Therefore, we propose the following research framework: aging attitudes affect life meaning and, consequently, psychological vulnerability. Reviewing the existing literature, it is clear that there are many studies on the relationship between any two of these constructs, but there is a lack of comprehensive and in-depth discussion that encompasses all three. The interaction mechanism between the three has not yet been demonstrated, and there is a lack of discussion on the special group of elderly patients with comorbidities.
Based on this, we conducted a cross-sectional survey on the psychological vulnerability, aging attitudes, and life meaning of elderly patients with chronic diseases. This study aims to provide a reference for identifying and reducing the psychological vulnerability of elderly patients with comorbidities by analysing the internal relationship between psychological vulnerability and aging attitudes and life meaning. This study assumes that aging attitudes have a direct impact on psychological vulnerability, with these attitudes also having an indirect impact on psychological vulnerability through the sense of life meaning.
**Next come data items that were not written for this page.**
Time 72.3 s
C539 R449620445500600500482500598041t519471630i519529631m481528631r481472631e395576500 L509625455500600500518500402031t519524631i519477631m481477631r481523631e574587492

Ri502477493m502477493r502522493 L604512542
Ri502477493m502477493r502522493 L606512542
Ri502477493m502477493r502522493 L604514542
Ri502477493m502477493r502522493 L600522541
The purpose of this study is to verify the above hypothesis and provide a basis for the clinical implementation of targeted crisis intervention and formulation of aging policies.
This cross-sectional study was conducted in 2022. A total of 685 elderly inpatients and outpatients at Renmin Hospital of Wuhan University between July and December 2022 were selected using the simple random sampling method. We first conducted a preliminary test in 6 wards of the geriatrics department and surveyed a total of 103 patients. The maximum number of items of the Attitudes to Aging Questionnaire (AAQ) in the research instrument was 24, with 103 cases in the pre-test, and the standard deviation (σ) of the data in this group was 5.28. The attendant formula (n = [uα/2σ/δ]2) was calculated according to the sample size of a cross-sectional survey [18] (deviation σ = 0.475, α = 0.05, uα/2 = 1.96), with the calculated sample size (n) equal to 475. Considering that 20% of the questionnaire may be lost to follow-up, the initial sample size of this study was 570 cases. Convenience sampling was then used to select participants for this study, focusing on both inpatients and outpatients. Data collection was conducted by clinical teachers and undergraduate internship students, who rotated across various departments to gather a wide range of responses. Inpatients were surveyed in the afternoon following their treatments, ensuring that they were in a suitable state to respond, whereas outpatient surveys were conducted based on the participants’ individual rest times. The Chinese version of the Psychological Vulnerability Scale (C-PVS) developed by Guo et al. [19–21], the AAQ, the Chinese Meaning in Life Questionnaire (C-MLQ) and a sociodemographic questionnaire were used for the analysis. A total of 685 questionnaires were sent out, and 602 questionnaires were collected, with an effective recovery rate of 87.88%. The inclusion criteria included patients (1) aged ≥60 years old; (2) with no mental illness or other disease affecting intelligence and expression; (3) and who were able to communicate with people normally. The exclusion criterion was patients with cognitive dysfunction and behavioural disorders. Informed consent was signed by the selected participants and their families.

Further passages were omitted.